Compile, Link, and Execute

Once you have an engine written in C++, you can compile it to create an executable file which links to the fuzzylite library. The linking can be either static or dynamic. Basically, the differences between static and dynamic linking are the following. Static linking includes the fuzzylite library into your executable file, hence increasing its size, but the executable no longer needs to have access to the fuzzylite library files. Dynamic linking does not include the fuzzylite library into your executable file, hence reducing its size, but the executable needs to have access to the fuzzylite shared library file. When using dynamic linking, make sure that the shared library files are either in the same directory as the executable, or are reachable via environmental variables:

rem Windows:
set PATH="\path\to\fuzzylite\release\bin;%PATH%"
#Unix:
export LD_LIBRARY_PATH="/path/to/fuzzylite/release/bin/:$LD_LIBRARY_PATH"

Windows

The commands to compile your engine in Windows are the following:

C++11 (default)

rem static linking:
cl.exe ObstacleAvoidance.cpp fuzzylite-static.lib /Ipath/to/fuzzylite /EHsc /MD
rem dynamic linking:
cl.exe ObstacleAvoidance.cpp fuzzylite.lib /Ipath/to/fuzzylite /DFL_IMPORT_LIBRARY /EHsc /MD 

C++98

rem static linking:
cl.exe ObstacleAvoidance.cpp fuzzylite-static.lib /Ipath/to/fuzzylite /DFL_CPP98=ON /EHsc /MD
rem dynamic linking:
cl.exe ObstacleAvoidance.cpp fuzzylite.lib /Ipath/to/fuzzylite /DFL_IMPORT_LIBRARY /DFL_CPP98=ON /EHsc /MD 

Unix

The commands to compile your engine in Unix are the following:

C++11 (default)

#static linking
g++ ObstacleAvoidance.cpp -o ObstacleAvoidance -I/path/to/fuzzylite -L/path/to/fuzzylite/release/bin -lfuzzylite-static --std=c++11
#dynamic linking
g++ ObstacleAvoidance.cpp -o ObstacleAvoidance -I/path/to/fuzzylite -L/path/to/fuzzylite/release/bin -lfuzzylite -Wno-non-literal-null-conversion

C++98

#static linking
g++ ObstacleAvoidance.cpp -o ObstacleAvoidance -I/path/to/fuzzylite -L/path/to/fuzzylite/release/bin -lfuzzylite-static -DFL_CPP98=ON
#dynamic linking
g++ ObstacleAvoidance.cpp -o ObstacleAvoidance -I/path/to/fuzzylite -L/path/to/fuzzylite/release/bin -lfuzzylite -DFL_CPP98=ON -Wno-non-literal-null-conversion

CMake

Alternatively, you can use CMake to build your project linking to fuzzylite. Please, refer to the example application available at examples/application.


Building from Source

You can build the fuzzylite library from source using CMake (cmake.org).

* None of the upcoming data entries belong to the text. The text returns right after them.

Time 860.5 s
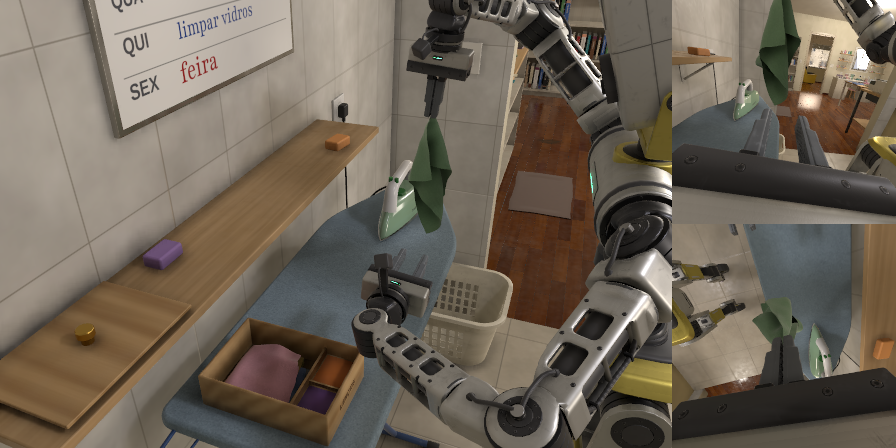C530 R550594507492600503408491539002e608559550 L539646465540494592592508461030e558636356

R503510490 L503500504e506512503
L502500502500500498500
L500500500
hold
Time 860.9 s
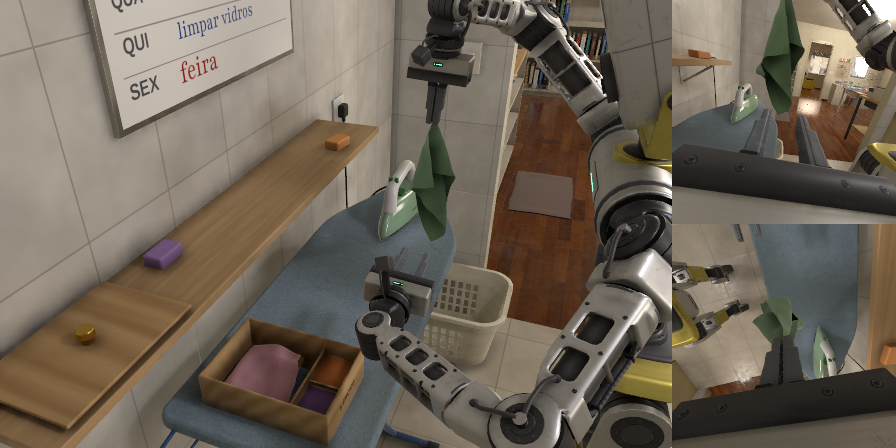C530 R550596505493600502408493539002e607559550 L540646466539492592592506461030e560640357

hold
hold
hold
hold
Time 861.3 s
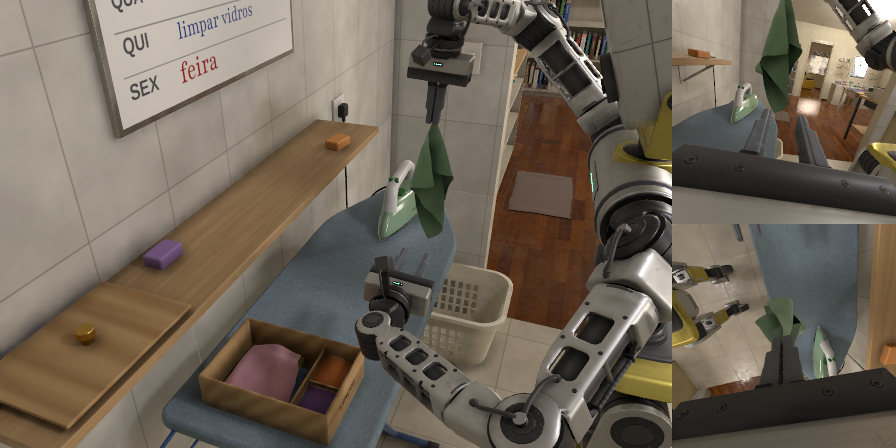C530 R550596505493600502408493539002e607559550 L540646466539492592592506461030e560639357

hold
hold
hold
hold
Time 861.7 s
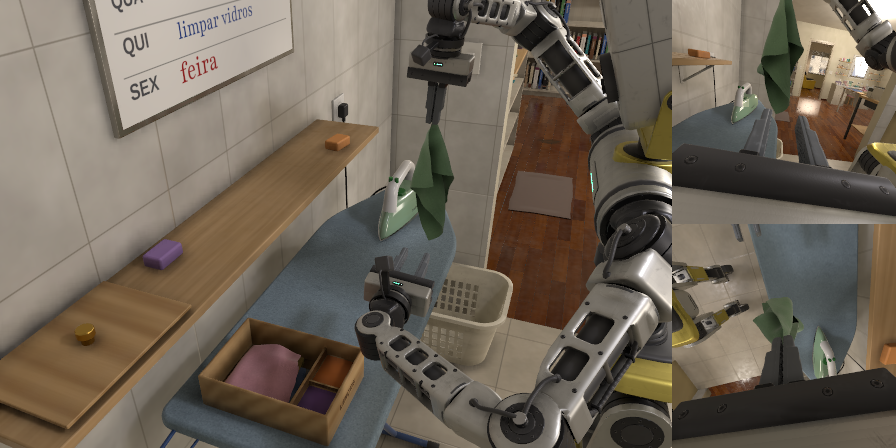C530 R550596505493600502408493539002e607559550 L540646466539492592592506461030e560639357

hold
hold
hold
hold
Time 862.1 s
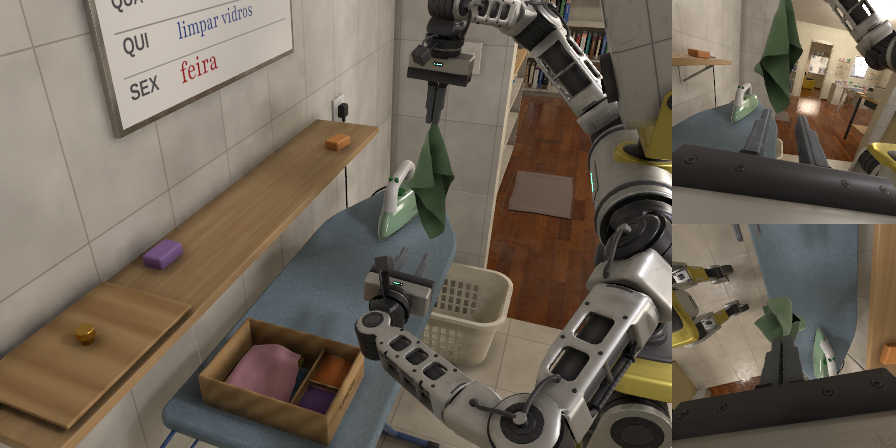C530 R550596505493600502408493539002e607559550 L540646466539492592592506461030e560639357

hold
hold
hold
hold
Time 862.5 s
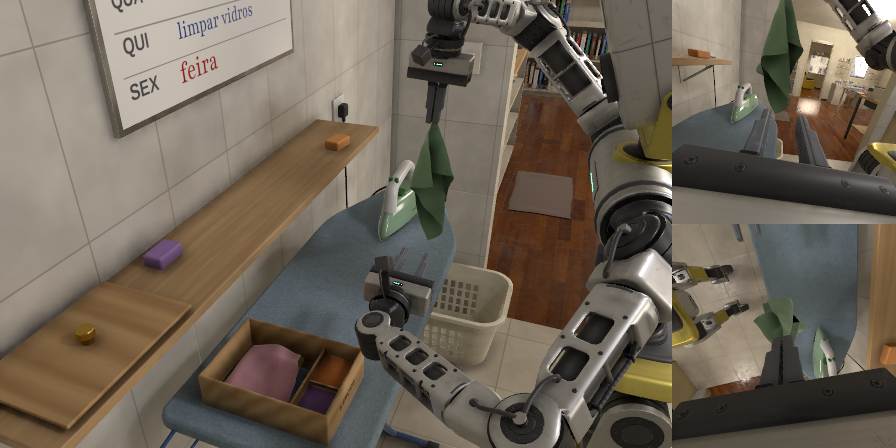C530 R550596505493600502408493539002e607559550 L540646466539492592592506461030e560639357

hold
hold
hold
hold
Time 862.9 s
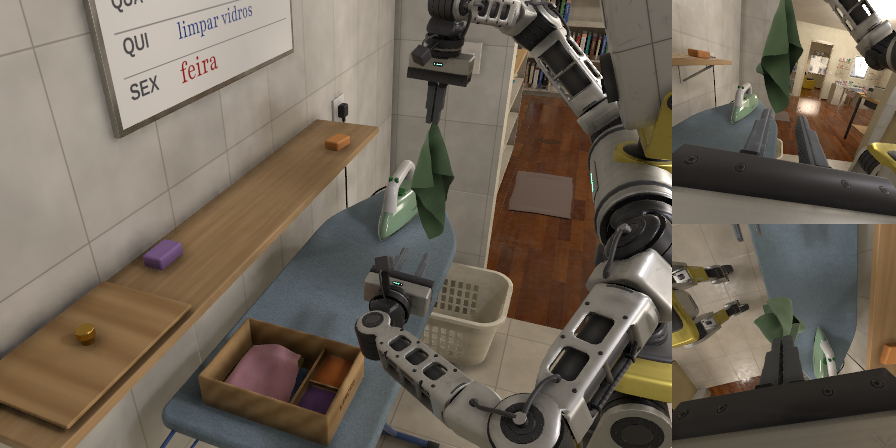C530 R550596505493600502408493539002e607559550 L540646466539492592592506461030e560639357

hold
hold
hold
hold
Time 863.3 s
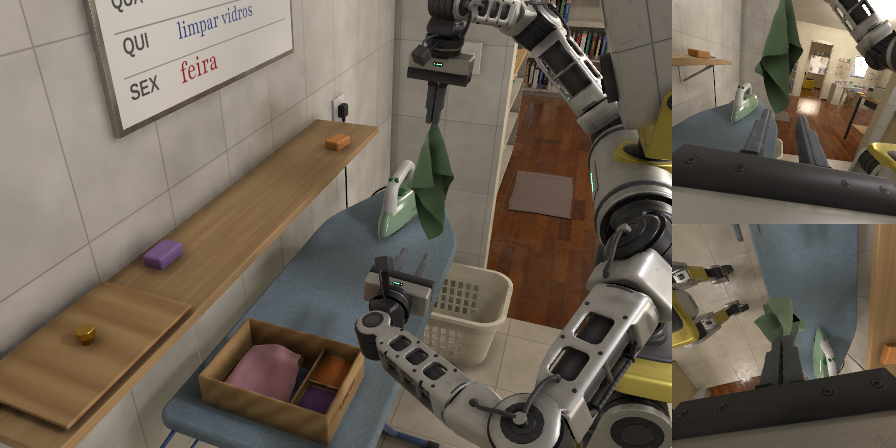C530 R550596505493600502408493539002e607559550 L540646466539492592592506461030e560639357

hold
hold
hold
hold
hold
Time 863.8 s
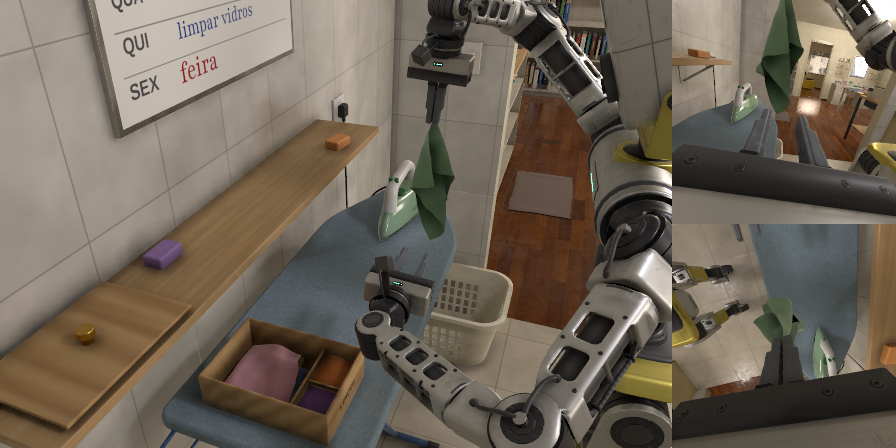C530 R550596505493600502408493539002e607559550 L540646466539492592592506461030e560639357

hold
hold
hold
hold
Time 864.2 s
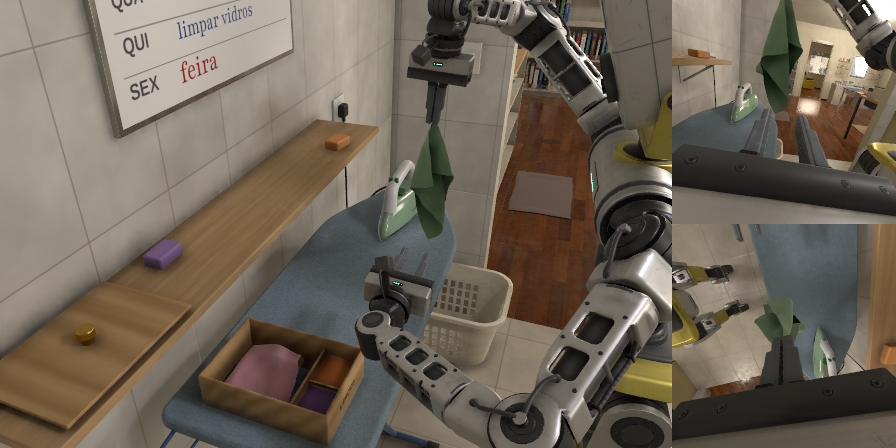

The files fuzzylite/build.bat and fuzzylite/build.sh are build scripts for the Windows and Unix platforms, respectively. After building from source, the resulting binaries will be located in the sub-folders fuzzylite/release/bin and fuzzylite/debug/bin. The usage of these scripts is presented as follows.

Windows

> build.bat help
Usage:  build.bat [options]
where   [options] can be any of the following:
    all          builds fuzzylite in debug and release mode (default)
    debug        builds fuzzylite in debug mode
    release      builds fuzzylite in release mode
    clean        erases previous builds
    help         shows this information

Unix

$ ./build.sh help
Usage:  [bash] ./build.sh [options]
where   [options] can be any of the following:
    all          builds fuzzylite in debug and release mode (default)
    debug        builds fuzzylite in debug mode
    release      builds fuzzylite in release mode
    clean        erases previous builds
    help         shows this information

Building Options

For advanced building options, please check the contents of fuzzylite/build.bat or fuzzylite/build.sh, and the contents of fuzzylite/CMakeLists.txt.

The following building options available:

  • -DFL_USE_FLOAT=ON builds the binaries utilizing the fl::scalar data type as a float represented in 4 bytes. By default, the binaries are built utilizing -DFL_USE_FLOAT=OFF to utilize fl::scalar as a double represented in 8 bytes and hence providing better accuracy. If fuzzylite is built with -DFL_USE_FLOAT=ON, then the applications linking to fuzzylite also need to specify this compilation flag.

  • -DFL_CPP98=ON builds binaries utilizing C++98 features. By default, fuzzylite is built with -DFL_CPP98=OFF to utilize C++11 features. If compiling for C++98, be aware that you will not be able to benchmark the performance of your engine using the Benchmark class.

  • -DFL_BACKTRACE=OFF disables the backtrace information in case of errors (default is ON). In Windows, the backtrace information requires the external library dbghelp, which is generally available in your system.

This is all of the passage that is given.